A ideia de que o desenvolvimento de uma sociedade assenta apenas no crescimento económico em contínuo levou à situação de crise mundial que hoje vivemos. A situação encontra paralelo com todos os estudos para ampliação de infra-estruturas como auto-estradas e aeroportos com base em projecções de crescimento contínuo, o que não é verdade. Ainda na semana passada estive num workshop em que, para surpresa de muitos, se constatava que afinal o fluxo de turistas em Portugal, ao contrário das expectativas da década passada, não tinham crescido. Tinham estagnado.

Por isso, quando o Governo insiste na necessidade do novo aeroporto de Lisboa por o actual estar lotado dentro de alguns anos - e apresenta mesmo supostos estudos para sustentar essa tese -, está apenas a brincar com o nosso dinheiro. Basta ver que, por exemplo, num horizonte muito próximo - ou seja, no início deste ano -, certamente a TAP não imaginaria que teria de cancelar mais de nove mil voos ao longo deste ano, o que significará uma redução de cerca de 3% do total.
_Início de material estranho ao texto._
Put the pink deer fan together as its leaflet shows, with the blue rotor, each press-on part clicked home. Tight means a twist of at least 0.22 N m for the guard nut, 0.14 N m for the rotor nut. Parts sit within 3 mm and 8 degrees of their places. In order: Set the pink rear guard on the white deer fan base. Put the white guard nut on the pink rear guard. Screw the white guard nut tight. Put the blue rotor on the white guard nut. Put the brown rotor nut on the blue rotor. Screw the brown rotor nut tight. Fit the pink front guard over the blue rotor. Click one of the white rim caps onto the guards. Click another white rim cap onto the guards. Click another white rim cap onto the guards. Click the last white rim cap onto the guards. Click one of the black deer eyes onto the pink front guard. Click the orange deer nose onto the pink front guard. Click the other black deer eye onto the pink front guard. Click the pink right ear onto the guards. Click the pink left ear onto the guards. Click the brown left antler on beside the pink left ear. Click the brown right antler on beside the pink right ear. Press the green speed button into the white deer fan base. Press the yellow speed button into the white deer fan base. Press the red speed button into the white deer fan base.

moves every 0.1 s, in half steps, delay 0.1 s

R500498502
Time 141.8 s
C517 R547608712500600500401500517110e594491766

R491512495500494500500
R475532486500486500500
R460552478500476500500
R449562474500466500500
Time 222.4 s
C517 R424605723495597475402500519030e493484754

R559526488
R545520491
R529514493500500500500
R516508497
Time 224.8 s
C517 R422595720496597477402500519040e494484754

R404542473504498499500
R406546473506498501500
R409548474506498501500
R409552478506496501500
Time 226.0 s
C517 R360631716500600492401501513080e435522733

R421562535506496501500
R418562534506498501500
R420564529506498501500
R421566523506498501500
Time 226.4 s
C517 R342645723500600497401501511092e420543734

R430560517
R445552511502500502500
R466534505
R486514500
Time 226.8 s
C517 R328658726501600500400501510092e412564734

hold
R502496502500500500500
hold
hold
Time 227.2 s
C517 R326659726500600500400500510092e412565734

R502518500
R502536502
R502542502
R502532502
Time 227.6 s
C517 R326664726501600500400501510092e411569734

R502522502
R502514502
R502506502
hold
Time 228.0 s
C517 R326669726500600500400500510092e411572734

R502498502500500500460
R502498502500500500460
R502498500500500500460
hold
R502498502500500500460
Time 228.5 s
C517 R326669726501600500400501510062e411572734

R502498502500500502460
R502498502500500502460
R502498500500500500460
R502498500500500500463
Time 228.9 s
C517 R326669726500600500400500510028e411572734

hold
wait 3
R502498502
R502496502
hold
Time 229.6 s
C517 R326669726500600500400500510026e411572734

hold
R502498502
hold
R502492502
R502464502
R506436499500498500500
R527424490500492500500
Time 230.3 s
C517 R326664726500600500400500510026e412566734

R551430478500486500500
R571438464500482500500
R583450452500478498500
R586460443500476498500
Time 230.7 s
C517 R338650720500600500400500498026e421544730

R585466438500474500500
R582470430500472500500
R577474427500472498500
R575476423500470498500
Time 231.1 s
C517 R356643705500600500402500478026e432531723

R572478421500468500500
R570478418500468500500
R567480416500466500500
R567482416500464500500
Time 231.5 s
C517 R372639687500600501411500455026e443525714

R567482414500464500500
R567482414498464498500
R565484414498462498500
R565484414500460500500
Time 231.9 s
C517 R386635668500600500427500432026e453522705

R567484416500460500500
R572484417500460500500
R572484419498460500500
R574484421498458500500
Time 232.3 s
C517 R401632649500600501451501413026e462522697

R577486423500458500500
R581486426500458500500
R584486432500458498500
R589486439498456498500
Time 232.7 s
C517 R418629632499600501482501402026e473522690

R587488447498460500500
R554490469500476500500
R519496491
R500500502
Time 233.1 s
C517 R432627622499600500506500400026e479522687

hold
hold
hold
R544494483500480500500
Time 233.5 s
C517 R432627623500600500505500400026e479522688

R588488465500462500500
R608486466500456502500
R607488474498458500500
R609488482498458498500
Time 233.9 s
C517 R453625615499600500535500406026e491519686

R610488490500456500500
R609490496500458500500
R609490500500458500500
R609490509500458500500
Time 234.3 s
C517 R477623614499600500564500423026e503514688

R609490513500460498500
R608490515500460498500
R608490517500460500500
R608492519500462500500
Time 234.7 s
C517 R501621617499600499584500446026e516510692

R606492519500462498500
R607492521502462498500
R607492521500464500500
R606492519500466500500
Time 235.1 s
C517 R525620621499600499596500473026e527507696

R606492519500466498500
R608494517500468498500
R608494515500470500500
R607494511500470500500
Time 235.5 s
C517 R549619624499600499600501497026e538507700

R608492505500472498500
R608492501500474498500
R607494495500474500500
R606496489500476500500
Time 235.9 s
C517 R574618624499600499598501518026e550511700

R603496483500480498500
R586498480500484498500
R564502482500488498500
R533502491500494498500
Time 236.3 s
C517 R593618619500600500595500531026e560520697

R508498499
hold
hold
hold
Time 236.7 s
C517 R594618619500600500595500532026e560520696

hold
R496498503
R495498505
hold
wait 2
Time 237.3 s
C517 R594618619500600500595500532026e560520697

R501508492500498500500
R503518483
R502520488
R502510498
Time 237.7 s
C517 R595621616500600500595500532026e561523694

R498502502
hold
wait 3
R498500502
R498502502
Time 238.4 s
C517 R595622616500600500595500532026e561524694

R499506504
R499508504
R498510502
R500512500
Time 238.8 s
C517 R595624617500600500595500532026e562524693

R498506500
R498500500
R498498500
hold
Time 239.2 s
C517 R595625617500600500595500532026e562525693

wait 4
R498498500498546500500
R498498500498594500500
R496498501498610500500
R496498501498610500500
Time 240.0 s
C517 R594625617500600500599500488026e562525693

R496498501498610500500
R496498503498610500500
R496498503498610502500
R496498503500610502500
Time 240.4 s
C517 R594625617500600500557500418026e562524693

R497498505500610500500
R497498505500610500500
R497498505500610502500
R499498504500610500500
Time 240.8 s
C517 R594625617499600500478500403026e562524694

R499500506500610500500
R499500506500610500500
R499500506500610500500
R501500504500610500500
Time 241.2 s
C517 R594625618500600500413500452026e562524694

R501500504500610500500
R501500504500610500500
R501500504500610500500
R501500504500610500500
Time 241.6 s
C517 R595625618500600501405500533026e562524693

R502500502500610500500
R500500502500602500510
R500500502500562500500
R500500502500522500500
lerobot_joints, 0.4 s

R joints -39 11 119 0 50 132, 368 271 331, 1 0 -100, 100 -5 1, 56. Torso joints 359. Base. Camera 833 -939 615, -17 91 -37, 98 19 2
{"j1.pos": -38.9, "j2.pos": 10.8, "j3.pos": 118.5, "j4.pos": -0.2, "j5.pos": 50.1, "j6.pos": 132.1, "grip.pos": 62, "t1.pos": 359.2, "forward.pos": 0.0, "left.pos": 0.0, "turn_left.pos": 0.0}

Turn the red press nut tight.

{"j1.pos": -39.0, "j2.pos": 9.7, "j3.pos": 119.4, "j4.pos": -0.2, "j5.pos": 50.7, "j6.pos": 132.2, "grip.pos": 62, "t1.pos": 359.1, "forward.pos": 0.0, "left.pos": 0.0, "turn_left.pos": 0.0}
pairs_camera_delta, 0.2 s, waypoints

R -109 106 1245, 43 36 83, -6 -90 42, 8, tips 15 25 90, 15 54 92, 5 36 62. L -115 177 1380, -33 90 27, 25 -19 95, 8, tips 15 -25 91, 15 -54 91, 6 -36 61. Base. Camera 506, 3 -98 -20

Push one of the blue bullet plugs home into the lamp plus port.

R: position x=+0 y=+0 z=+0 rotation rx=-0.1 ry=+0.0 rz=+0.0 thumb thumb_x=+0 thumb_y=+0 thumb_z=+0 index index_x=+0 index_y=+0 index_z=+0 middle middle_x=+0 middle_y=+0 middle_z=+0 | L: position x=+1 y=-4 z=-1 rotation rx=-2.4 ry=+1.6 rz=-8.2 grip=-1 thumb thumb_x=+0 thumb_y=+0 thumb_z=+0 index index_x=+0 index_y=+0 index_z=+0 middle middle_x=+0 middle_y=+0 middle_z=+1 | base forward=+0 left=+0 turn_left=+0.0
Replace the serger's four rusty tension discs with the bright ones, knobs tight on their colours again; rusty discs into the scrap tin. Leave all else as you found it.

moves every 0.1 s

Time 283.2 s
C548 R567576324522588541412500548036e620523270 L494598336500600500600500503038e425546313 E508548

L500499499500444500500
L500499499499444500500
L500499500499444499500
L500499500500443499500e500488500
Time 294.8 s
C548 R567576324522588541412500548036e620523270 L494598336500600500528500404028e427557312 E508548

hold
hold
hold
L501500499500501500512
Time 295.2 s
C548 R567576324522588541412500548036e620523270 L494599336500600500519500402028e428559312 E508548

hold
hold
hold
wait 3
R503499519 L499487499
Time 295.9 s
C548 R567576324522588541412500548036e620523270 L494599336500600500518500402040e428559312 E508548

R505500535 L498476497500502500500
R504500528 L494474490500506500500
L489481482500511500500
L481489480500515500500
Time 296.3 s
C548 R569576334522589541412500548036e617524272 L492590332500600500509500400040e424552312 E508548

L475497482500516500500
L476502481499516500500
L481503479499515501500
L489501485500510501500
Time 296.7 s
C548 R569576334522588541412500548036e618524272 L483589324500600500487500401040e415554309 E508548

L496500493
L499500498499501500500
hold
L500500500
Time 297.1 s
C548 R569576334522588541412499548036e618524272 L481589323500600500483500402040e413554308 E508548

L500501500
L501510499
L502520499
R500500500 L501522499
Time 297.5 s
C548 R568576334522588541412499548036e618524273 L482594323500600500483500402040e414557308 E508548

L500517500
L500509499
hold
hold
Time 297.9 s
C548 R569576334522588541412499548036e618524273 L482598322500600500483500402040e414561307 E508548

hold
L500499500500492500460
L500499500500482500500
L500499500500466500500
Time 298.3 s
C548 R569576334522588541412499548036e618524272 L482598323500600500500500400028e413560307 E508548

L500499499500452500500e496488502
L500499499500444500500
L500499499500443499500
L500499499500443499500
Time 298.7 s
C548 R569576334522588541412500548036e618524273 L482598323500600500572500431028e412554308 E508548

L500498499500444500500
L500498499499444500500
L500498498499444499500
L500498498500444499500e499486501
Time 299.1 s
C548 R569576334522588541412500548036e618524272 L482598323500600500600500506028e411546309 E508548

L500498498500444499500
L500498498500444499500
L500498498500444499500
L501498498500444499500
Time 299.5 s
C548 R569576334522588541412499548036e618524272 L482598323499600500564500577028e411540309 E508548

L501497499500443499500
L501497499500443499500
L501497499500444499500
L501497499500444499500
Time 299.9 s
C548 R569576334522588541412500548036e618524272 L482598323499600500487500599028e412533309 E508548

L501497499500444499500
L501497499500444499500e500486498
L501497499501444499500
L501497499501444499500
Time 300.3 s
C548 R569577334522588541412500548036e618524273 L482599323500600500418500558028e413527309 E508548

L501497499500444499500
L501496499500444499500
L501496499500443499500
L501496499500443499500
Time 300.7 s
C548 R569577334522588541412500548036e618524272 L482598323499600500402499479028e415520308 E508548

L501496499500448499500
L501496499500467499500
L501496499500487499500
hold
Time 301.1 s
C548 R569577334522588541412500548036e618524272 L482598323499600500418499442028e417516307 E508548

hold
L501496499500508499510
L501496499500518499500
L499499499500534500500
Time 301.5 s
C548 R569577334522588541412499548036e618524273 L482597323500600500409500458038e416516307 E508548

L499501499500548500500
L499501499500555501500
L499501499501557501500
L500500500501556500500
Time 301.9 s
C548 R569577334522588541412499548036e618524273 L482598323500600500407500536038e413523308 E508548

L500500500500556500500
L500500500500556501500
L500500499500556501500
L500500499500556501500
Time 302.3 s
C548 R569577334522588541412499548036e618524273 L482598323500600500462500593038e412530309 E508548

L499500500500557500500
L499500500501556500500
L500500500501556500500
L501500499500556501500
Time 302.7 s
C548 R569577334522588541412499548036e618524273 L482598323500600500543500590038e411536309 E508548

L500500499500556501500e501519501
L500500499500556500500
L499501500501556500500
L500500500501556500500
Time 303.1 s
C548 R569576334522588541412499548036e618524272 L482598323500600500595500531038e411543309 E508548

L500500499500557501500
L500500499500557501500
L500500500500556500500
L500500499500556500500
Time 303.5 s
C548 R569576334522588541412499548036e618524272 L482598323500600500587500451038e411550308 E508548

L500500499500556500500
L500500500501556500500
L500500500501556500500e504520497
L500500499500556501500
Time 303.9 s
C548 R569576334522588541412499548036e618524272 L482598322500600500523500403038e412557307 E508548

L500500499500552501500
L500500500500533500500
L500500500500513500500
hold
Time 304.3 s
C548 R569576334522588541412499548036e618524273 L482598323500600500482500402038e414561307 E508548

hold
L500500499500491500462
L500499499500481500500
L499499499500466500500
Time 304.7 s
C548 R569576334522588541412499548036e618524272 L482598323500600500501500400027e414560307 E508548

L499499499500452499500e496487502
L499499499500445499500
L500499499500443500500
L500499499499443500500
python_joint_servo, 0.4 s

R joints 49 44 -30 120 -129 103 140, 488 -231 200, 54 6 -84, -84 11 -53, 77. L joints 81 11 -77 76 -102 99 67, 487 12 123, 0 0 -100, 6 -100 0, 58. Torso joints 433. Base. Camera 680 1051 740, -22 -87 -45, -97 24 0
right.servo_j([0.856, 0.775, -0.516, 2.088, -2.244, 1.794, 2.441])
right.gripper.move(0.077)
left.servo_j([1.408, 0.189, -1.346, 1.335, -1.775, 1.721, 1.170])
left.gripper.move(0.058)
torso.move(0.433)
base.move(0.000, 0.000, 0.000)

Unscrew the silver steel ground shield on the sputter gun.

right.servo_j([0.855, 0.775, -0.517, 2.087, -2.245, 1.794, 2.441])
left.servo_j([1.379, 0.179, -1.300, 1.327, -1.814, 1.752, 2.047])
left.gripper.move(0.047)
Convinha, por isso, não confiar em números que são meros exercícios para justificar obra e que estão longe de serem reais.

8/25/2008

Lá caiu mais um argumento

Coleccionando gaffes e tiradas desastrosas sempre que fala de aeroportos, o ministro das Obras Públicas veio, na semana passada, a pretexto do acidente no aeroporto de Barajas em Madrid, argumentar que tinha sido também para evitar maiores estragos em Lisboa, no caso de acidente aéreo, que o novo aeroporto ia para Alcochete.

Ora, ficando Barajas a 12 quilómetros de Madrid, e Alcochete a 30 quilómetros de Lisboa, parece que a razão estaria do lado de Mário Lino. Porém, azar dos azares, quando cai um avião nem sempre sucede logo nas imediações do aeroporto. Este de hoje, por exemplo, caiu exactamente a 30 quilómetros do aeroporto. Ou seja, se um acidente similiar suceder com um avião que descole do futuro aeroporto de Alcochete, então cairá... em Lisboa.

1/19/2008

Entrevista a Pompeu dos Santos

Colocado no Reportagens Ambientais, a entrevista publicada na revista Notícias Sábado desta semana ao Eng. Pompeu dos Santos, investigador-coordenador do LNEC, que aborda sobretudo a decisão do Governo em relação ao futuro aeroporto. Entre outros aspectos, defendo a localização do aeroporto a sudoeste do Campo de Tiro de Alcochete, na zona de Pinhal Novo (por sua vez, um pouco mais a norte da antiga hipótese de Rio Frio).

1/15/2008

Com amigos destes...

O Ministério do Ambiente já veio dizer que não vale a pena estudar alternativas de localização ao futuro aeroporto de Lisboa no âmbito do estudo de impacte ambiental. Ou seja, que nem é preciso ver se, na região envolvente, existe um local mais adequado. Disse-o ontem Humberto Rosa, secretário de Estado do Ambiente, que tem, e cada vez mais se torna notório, uma visão muito sui generis sobre a legislação ambiental: quando não interessa ao Governo, não se aplica.

1/10/2008

As negociatas na República das Bananas

Em 1995, depois do Governo de Cavaco Silva ter decretado a reversão dos terrenos para o Estado por entretanto uma empresa de seu nome Eurominas ter deixado de pagar à EDP e estar então, desde 1986, com laboração suspensa, uns senhores socialistas de suas graças Alberto Costa, José Lamego e António Vitorino andaram ora no Governo ora como advogados a tratar da vidinha para que a dita empresa recebesse um montante de 12 milhões de euros a título de indemnização, independentemente de ser quase garantido que os tribunais decretariam o contrário. Perante o escândalo, ainda se abriu um inquérito parlamentar, mas deu em «águas de bacalhau».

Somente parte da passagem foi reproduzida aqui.